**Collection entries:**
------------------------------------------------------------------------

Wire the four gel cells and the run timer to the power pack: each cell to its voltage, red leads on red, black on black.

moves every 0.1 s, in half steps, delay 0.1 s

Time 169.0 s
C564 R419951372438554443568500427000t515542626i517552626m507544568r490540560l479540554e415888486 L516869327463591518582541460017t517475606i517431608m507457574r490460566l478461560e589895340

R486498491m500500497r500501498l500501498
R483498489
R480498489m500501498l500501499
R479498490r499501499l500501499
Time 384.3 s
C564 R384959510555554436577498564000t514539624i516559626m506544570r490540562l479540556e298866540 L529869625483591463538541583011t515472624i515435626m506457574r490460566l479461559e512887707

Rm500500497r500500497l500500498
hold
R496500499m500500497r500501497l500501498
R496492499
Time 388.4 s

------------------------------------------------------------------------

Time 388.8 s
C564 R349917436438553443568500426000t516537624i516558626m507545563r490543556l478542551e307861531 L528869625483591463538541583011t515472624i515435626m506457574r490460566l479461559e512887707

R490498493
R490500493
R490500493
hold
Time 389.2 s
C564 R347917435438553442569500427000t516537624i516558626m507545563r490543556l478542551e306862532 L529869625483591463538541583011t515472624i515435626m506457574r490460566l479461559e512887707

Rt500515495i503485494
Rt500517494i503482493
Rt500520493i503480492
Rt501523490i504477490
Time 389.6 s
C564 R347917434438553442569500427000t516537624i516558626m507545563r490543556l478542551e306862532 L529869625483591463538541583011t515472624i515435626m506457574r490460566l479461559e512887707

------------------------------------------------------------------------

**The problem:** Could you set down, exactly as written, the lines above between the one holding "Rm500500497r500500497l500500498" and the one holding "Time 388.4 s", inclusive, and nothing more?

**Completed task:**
Rm500500497r500500497l500500498
hold
R496500499m500500497r500501497l500501498
R496492499
Time 388.4 s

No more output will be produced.